What is the GOAL of marriage?
Three Misguided Marriage Goals
#1 – Social Status
#2 – Security
#3 – Sexual Attraction/Sensuality
…submitting to one another out of reverence for Christ. Wives, submit to your own husbands, as to the Lord. For the Husband is the head of the wife even as Christ is the head of the church, his body, and is himself it’s Savior. Now as the church submits to Christ, so also wives should submit in everything to their husbands. Husbands
Husbands, love your wives, as Christ loved the church and gave himself up for her, that he might sanctify her, having cleansed her by the washing of weather with the word, so that he might present the church to himself in splendor, without spot or wrinkle or any such thing, that she might be holy and without blemish.

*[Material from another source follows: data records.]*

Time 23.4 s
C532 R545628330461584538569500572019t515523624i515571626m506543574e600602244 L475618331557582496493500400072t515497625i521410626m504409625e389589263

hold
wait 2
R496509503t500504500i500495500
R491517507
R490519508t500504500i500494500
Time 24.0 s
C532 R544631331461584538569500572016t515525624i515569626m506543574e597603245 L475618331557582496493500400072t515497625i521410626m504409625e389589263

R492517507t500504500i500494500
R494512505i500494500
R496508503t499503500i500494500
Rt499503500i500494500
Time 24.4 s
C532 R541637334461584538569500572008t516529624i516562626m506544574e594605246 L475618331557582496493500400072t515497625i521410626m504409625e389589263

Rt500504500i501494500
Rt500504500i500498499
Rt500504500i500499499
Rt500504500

The goal of marriage is SANCTIFICATION
A Biblical Marriage Helps Us…
- KNOW the Father more intimately
- REFLECT the Son more accurately
And we know that for those who love God all things work together for good, for those who are called according to his purpose. For those whom he foreknew he also predestined to be conformed to the image of his Son…
3. TRUST the Spirit more courageously
And they went through the region of Phygia and Galatia, having been forbidden by the Holy Spirit to speak the word in Asia. And when they had come up to Mysia, they attempted to go into Bithynia, but the Spirit of Jesus did not allow them. So, passing by Mysia, they went down to Troas. And a vision appeared to Paul in the night: a man of Macedonia was standing there, urging him and saying, “Come over to Macedonia and help us.” And when Paul had seen the vision, immediately we sought to go on into Macedonia, concluding thatGod had called us to preach the gospel to them.
Within this Christian vision for marriage, here’s what it means to fall in love. It is to look at another person and get a glimpse of the person God is creating, and to say, “I see who God is making you, and it excites me! I want to be part of that, I want to partner with you and God in the journey you are taking to his throne, and when we get there, I will look at your magnificence and say, ‘I always knew you could be like this. I got glimpses of it on earth, but now look at you!’”
Each spouse should see the great thing that Jesus is doing in the life of their mate through the Word, the gospel. Each spouse then should give him – or herself to be a vehicle for that work and envision the day that you will stand together before God, seeing each other presented in spotless beauty and glory.
When looking for a marriage partner, each must be able to look inside the other and see what God is doing and be excited about being part of the process of liberating the emerging “new you.”
In this view of marriage, each person says to the other, “I see all your flaws, imperfections, weaknesses, dependencies. But underneath them all I see growing the person God wants you to be.”
If you don’t see your mate’s deep flaws and weaknesses and dependencies, you’re not even in the game. But if you don’t get excited about the person your spouse has already grown into and will become, you aren’t tapping into the power of marriage as spiritual friendship. The goal is to see something absolutely ravishing that God is making of the beloved. You see even now flashes of glory. You want to help your spouse become the person God wants him or her to be.
When two Christians who fully understand this stand before the minister all decked out in their wedding finery, they realize they’re not just playing dress-up. What they’re saying is that someday they are going to be standing not before the minister but before the Lord. And they will turn to see each other without spot and blemish. And they hope to hear God say, “Well done, good and faithful servants. Over the years you have lifted one another up to me. You sacrificed for one another. You held one another up with prayer and with thanksgiving. You confronted each other. You rebuked each other. You hugged and you loved each other and continually pushed each other toward me. And now look at you. You’re radiant.”